Based on the commercial real estate experience, Thompson estimates that the windows on ultra-high-rise condos will have to be replaced or refurbished around the 50-year mark. In this case, a 60-year reserve fund study, as opposed to a 30-year reserve fund study, could mean the difference between asking a condo corporation to set aside $500,000 per year and $1 million per year to pay for this project.

The Condominium Act currently requires reserve fund studies to look ahead at least 30 years to forecast the cost and timing of repairing and replacing major building assets. However, recent legislative changes are expected to introduce new regulations that could raise this minimum to 45 years. Reserve fund studies, which have to be updated every three years, help condo corporations budget for big-ticket costs, ensuring enough money is collected from unit owners through monthly maintenance fees over time to fund capital projects as they arise.

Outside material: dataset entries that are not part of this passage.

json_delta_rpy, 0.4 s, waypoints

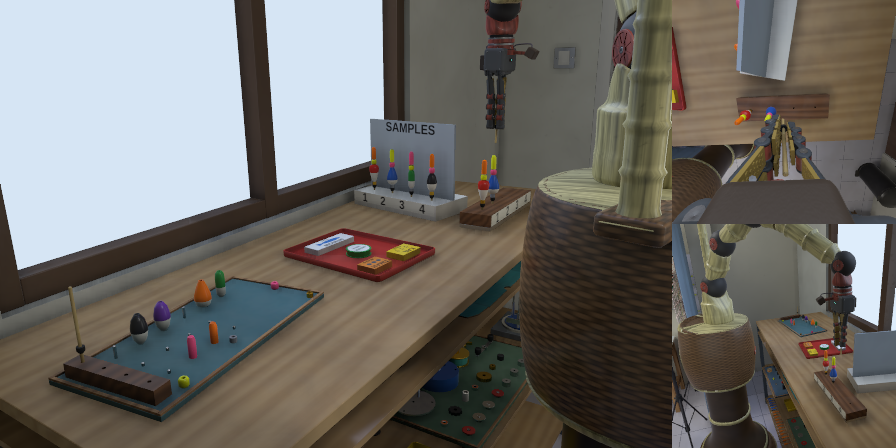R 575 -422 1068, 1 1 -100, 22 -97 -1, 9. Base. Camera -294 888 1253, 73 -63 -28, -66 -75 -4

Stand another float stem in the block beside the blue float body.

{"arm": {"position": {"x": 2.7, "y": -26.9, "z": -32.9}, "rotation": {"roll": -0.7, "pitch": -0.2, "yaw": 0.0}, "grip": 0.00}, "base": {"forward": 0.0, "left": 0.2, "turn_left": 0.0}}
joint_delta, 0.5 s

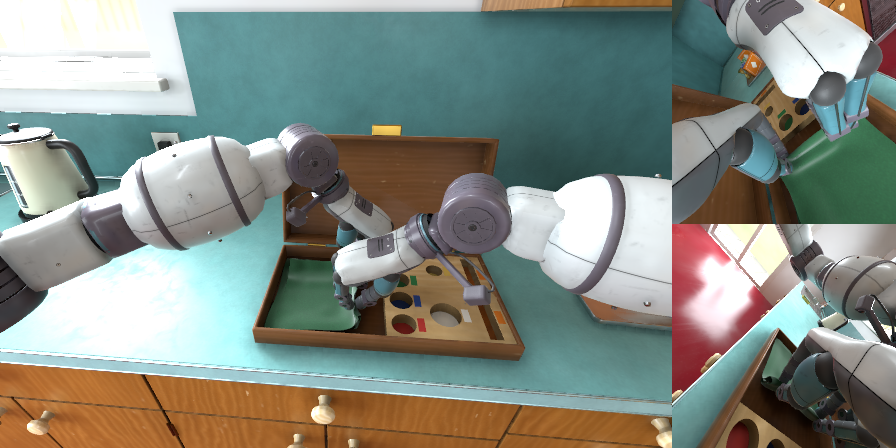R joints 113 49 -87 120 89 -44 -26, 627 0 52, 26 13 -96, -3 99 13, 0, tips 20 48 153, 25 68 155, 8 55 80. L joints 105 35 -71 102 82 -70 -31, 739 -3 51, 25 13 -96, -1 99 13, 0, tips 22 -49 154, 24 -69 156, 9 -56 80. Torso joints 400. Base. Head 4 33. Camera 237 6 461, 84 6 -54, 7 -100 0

Future technology could mitigate today’s challenges

But it’s the experience of seeing buildings go through major repairs and replacements, and comparing estimates to results, that allows the professionals who conduct reserve fund studies to forecast with precision what it will cost to complete various projects. Future advances in technology could mitigate the challenges that loom large today.

“The real solution as we move forward is to continue to invest in technology and continue to invest in innovation around heating, cooling and energy efficiency so that we do end up with smaller, more efficient systems, so that replacement becomes far easier,” said Wein.

Michelle Ervin is the editor of CondoBusiness.